Seguramente todo este contexto está por trás do ato oficial com que o presidente Correa oficializou o corte de todas as relações e obrigações com o TIAR, que qualificou de anacrônico.
Um comunicado da Chancelaria indica que o “Equador denuncia em todos os seus artigos o Tratado Interamericano de Assistência Recíproca”.
No decreto presidencial afirma-se que o país andino cumpriu todos os passos para denunciar o pacto, entre eles anunciar oficialmente à Organização dos Estados Americanos (OEA) a vontade de sair formalmente do acordo continental.
O documento traz o pronunciamento de Quito de que tal decisão “constitui um passo a mais rumo à construção de uma doutrina continental de segurança e defesa, adaptada à realidade do mundo contemporâneo e a serviço dos objetivos da construção de uma ordem mundial mais justa e equitativa e do fomento das relações pacíficas entre os Estados”.
O Equador ratificou o TIAR em 1950, justamente quando Washington insuflava o anticomunismo para o contrapor à União Soviética e ao novo campo socialista que se fortalecia na Europa depois da vitória contra o fascismo.
Na época, o presidente Harry Truman ordenava a fabricação da bomba de hidrogênio e impunha o TIAR no hemisfério, onde pululava mais de um ditador à sombra dos interesses da United Fruit Company, a Mamita Yunai .
Era no mínimo paradoxal que as repúblicas latino-americanas obtivessem segurança a partir de um pacto com a potência hemisférica que mais havia realizado intervenções militares no continente, com invasões a Cuba, Haiti, Nicarágua e depois a República Dominicana.
O TIAR é um “instrumento obsoleto a serviço de interesses hegemônicos, nunca serviu para a defesa de nossos países, mas para agredir-nos”, disse no Twitter o chanceler equatoriano Ricardo Patiño.
Em sua opinião, esse pacto com Washington não evitou a agressão britânica à Argentina em 1982″, durante a guerra pela soberania das ilhas Malvinas.
O que ocorreu na realidade foi uma franca violação ao que dizia o tratado, pelo qual os países do continente, em particular os Estados Unidos, deviam enfrentar juntos a ameaça de uma potência extracontinental, neste caso o Reino Unido.
Na guerra das Malvinas, a Armada britânica contou com informação fornecida pelos Estados Unidos para o deslocamento e manobras de seus barcos e aviões de guerra. Com suporte desse tipo, o Reino Unido afundou o cruzador Belgrano, fazendo mais de 300 vítimas fatais.
Washington optou por seu aliado na Organização do Tratado do Atlântico Norte (Otan) e o antigo império colonial, ao invés de honrar um pacto que foi concebido para enfrentar a ameaça comunista e não para defender a soberania dos povos latino-americanos.
Segundo o presidente Rafael Correa, o TIAR começou a morrer na guerra das Malvinas.
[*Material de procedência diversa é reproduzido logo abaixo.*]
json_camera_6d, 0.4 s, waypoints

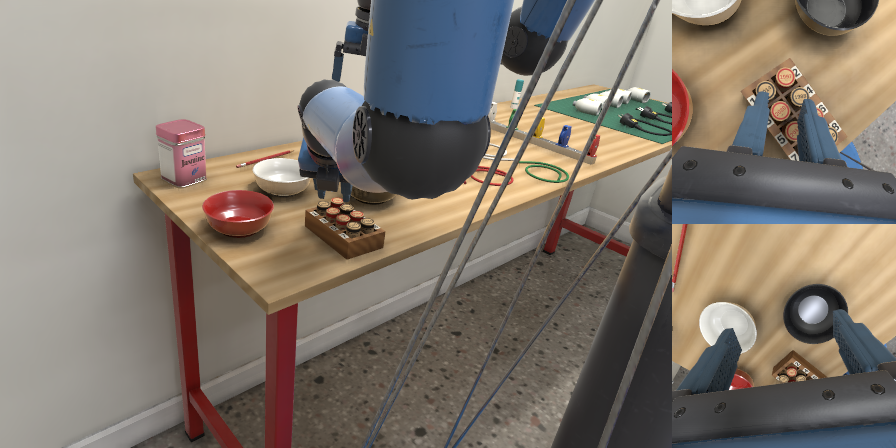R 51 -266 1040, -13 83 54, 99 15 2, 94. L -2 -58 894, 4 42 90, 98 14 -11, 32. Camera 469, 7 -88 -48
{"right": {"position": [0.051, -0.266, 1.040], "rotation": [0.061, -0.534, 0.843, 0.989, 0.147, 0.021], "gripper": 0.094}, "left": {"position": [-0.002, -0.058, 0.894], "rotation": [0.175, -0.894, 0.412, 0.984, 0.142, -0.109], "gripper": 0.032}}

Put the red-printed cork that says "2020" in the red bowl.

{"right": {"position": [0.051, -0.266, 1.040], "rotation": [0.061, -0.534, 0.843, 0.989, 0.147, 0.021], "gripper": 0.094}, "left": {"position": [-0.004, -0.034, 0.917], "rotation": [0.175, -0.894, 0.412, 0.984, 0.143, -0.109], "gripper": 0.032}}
Mas talvez sua enfermidade congênita começou a se tornar crônica em 1954, quando a CIA derrubou o presidente Jacobo Arbenz na Guatemala.
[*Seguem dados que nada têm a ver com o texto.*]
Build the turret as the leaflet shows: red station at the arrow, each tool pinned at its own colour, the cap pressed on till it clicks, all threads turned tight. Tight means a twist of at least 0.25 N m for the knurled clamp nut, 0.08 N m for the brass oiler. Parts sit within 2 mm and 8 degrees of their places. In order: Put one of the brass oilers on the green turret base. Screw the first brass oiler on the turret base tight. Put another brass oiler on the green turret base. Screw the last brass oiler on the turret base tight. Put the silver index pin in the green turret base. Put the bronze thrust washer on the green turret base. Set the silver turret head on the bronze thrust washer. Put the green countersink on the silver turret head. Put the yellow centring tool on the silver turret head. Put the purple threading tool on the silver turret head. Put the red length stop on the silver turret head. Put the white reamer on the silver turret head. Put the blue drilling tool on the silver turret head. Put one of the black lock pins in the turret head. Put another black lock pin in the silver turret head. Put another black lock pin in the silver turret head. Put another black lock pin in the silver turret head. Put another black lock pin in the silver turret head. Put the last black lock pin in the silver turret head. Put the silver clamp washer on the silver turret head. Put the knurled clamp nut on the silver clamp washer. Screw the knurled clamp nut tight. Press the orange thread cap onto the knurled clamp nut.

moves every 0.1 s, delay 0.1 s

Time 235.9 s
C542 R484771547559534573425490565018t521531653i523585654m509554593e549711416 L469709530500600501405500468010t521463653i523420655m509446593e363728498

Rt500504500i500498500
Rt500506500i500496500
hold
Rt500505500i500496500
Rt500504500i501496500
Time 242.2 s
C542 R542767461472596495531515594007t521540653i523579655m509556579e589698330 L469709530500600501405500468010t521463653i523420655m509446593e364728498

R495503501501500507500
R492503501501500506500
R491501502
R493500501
E seguramente, seus sintomas se agravaram em abril de 1961 nas areias de Playa Girón, onde os cubanos venceram a invasão mercenária organizada e armada por Washington, que sofreu o que se considera a primeira derrota militar do imperialismo ianque na América Latina.
Até agora, México, Peru, Nicarágua, Bolívia, Venezuela e Equador já renunciaram ao TIAR, que se parece um morto insepulto em um continente em que se consolida a mudança de época definida por Rafael Correa, o que foi confirmado recentemente em Havana durante a 2ª Cúpula da Comunidade de Estados Latino-americanos e Caribenhos.